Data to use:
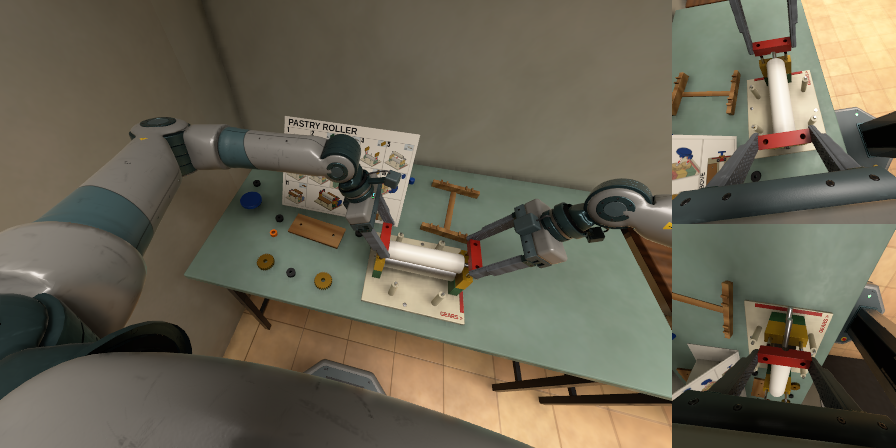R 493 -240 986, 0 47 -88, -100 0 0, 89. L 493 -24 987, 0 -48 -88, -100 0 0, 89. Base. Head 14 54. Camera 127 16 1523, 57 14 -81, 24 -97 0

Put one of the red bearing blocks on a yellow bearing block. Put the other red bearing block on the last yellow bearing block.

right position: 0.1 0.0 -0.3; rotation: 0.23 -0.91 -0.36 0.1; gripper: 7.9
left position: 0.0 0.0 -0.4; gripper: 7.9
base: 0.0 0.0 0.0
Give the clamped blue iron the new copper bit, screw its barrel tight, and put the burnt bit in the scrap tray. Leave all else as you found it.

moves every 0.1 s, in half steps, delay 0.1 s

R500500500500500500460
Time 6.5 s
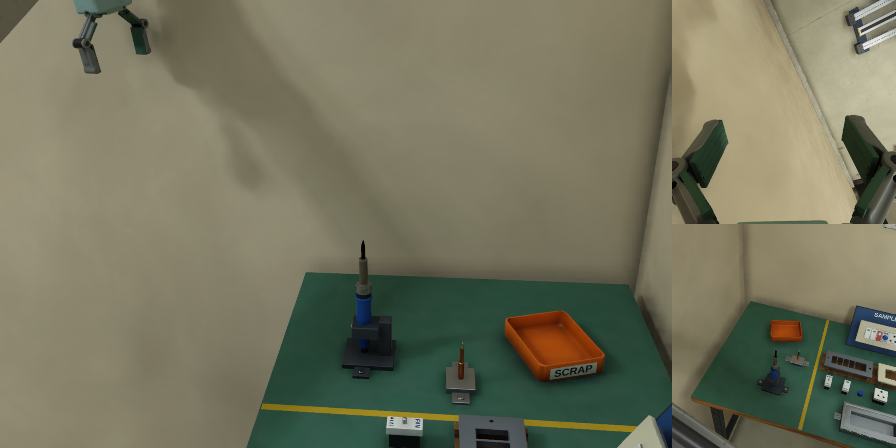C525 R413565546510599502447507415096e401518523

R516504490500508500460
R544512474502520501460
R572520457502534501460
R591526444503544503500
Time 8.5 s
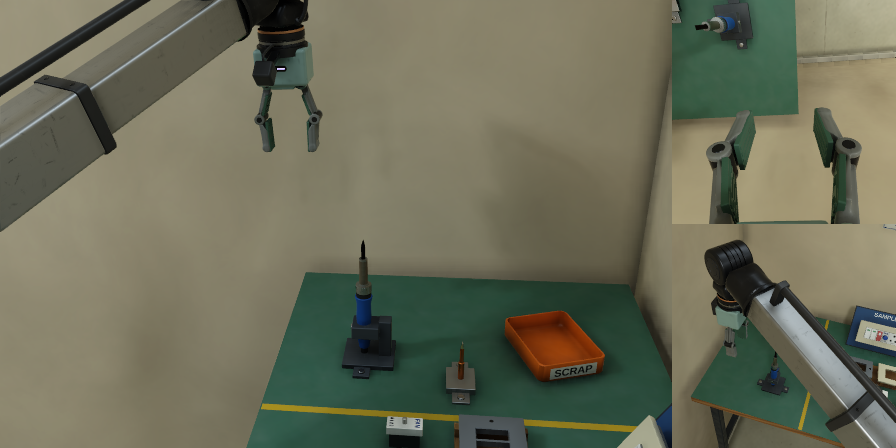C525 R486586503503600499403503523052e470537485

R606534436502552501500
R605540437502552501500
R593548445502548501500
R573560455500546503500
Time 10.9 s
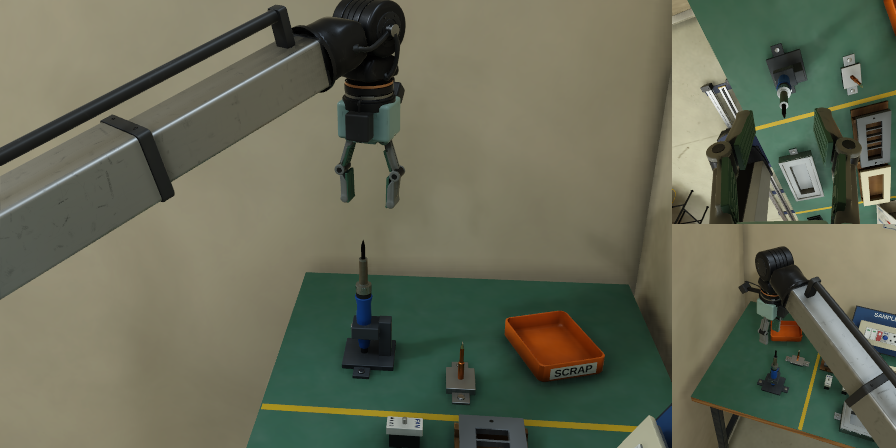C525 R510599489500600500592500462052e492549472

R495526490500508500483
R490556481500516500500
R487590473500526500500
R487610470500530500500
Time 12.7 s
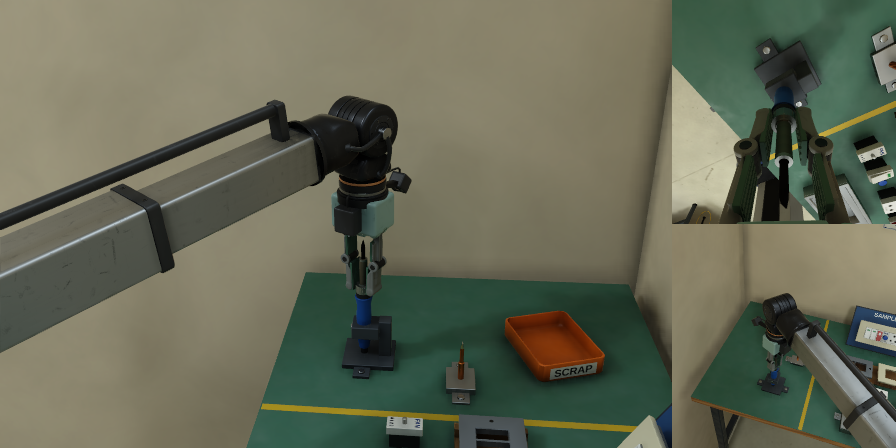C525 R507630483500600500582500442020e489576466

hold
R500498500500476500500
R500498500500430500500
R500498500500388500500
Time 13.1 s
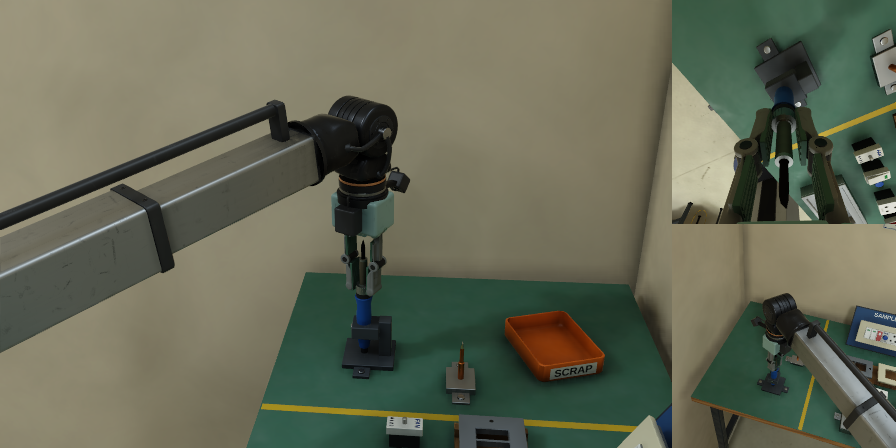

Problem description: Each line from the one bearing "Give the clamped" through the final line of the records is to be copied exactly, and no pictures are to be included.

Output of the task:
Give the clamped blue iron the new copper bit, screw its barrel tight, and put the burnt bit in the scrap tray. Leave all else as you found it.

moves every 0.1 s, in half steps, delay 0.1 s

R500500500500500500460
Time 6.5 s
C525 R413565546510599502447507415096e401518523

R516504490500508500460
R544512474502520501460
R572520457502534501460
R591526444503544503500
Time 8.5 s
C525 R486586503503600499403503523052e470537485

R606534436502552501500
R605540437502552501500
R593548445502548501500
R573560455500546503500
Time 10.9 s
C525 R510599489500600500592500462052e492549472

R495526490500508500483
R490556481500516500500
R487590473500526500500
R487610470500530500500
Time 12.7 s
C525 R507630483500600500582500442020e489576466

hold
R500498500500476500500
R500498500500430500500
R500498500500388500500
Time 13.1 s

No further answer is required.